Another literature review, by Matson 2000, found 34 studies relevant to SIB but many included children and the inclusion criteria appeared to be unrestrictive and included a wide range of study types. Of the 34 studies, they found three on use of SSRIs, one on clonidine, one on imipramine and another study on depakote. Out of these six studies, five reported overall decrease in frequency and severity of SIB; however, all of these were uncontrolled open trials. They found 13 trials on naltrexone, which were more methodologically sound, and two of them, Sandman 1990 and Willemsen‐Swinkels 1995, are included in our review. Most of these studies on naltrexone indicated significant decrease in SIB. However some other naltrexone studies reported no change or worsening. They also found 15 studies on antipsychotics, most of which were single‐case designs. All showed suppression of targeted behaviours including SIB but at the cost of suppressing adaptive behaviours where it was measured.
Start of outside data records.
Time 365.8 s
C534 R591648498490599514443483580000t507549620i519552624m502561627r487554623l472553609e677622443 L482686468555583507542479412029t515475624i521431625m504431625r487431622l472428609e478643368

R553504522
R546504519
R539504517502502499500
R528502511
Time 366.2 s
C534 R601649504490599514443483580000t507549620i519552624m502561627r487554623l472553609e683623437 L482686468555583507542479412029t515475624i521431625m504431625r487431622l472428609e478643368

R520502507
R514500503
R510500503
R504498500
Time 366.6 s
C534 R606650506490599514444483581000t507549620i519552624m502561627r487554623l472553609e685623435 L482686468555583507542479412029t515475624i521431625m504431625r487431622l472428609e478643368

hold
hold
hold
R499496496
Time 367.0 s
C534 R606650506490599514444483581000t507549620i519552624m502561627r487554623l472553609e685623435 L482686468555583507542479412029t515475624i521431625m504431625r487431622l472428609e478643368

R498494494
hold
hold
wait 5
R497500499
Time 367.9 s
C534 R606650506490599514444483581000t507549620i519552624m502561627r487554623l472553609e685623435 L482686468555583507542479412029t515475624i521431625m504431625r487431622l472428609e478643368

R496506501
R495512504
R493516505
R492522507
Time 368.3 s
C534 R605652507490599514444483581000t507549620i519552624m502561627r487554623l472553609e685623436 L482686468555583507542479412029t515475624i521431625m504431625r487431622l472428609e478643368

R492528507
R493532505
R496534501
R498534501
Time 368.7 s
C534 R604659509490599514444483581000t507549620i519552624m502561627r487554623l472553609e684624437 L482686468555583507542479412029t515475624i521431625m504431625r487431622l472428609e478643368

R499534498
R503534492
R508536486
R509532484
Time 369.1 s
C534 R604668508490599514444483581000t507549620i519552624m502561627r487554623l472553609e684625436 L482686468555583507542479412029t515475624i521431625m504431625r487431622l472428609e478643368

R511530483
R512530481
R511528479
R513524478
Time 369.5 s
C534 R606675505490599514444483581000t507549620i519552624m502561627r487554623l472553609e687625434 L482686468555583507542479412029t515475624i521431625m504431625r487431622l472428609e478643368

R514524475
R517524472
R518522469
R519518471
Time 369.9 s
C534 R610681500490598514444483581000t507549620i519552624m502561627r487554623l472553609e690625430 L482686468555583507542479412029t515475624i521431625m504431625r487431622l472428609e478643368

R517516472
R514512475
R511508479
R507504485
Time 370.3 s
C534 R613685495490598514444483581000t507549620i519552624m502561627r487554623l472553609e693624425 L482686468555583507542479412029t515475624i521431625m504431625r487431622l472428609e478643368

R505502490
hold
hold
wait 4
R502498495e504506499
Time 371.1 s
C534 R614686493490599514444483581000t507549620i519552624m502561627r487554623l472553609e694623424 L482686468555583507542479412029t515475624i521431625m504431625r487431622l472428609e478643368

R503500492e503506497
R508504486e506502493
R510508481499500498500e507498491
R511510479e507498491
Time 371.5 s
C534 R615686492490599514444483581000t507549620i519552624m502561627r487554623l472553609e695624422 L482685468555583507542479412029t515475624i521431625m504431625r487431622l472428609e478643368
A narrative review by Villalba 2000 found three open trials of fluoxetine with 22 participants and authors report that these trials showed significant improvement in SIB but they also found one open study on paroxetine with 15 participants where measures of SIB did not change. They also found 19 studies on neuroleptics, three being double‐blind studies that showed neuroleptics did not have any specific effect on SIB. There were 24 studies on use of naltrexone. Of these, 13 were double‐blind involving 94 participants. The results of studies on naltrexone in this review were mixed and not supported by robust statistical power. In this review, an open trial with 28 participants on divalproex sodium showed significant reduction of SIB in 88% of participants.

These mixed results in the above reviews are in line with the findings of our review. They also had small numbers but did not restrict their inclusion to RCTs.